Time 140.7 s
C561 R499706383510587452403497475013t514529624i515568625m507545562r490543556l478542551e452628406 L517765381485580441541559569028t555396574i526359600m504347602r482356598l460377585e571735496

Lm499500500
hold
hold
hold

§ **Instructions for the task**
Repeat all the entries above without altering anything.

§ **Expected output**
Time 140.7 s
C561 R499706383510587452403497475013t514529624i515568625m507545562r490543556l478542551e452628406 L517765381485580441541559569028t555396574i526359600m504347602r482356598l460377585e571735496

Lm499500500
hold
hold
hold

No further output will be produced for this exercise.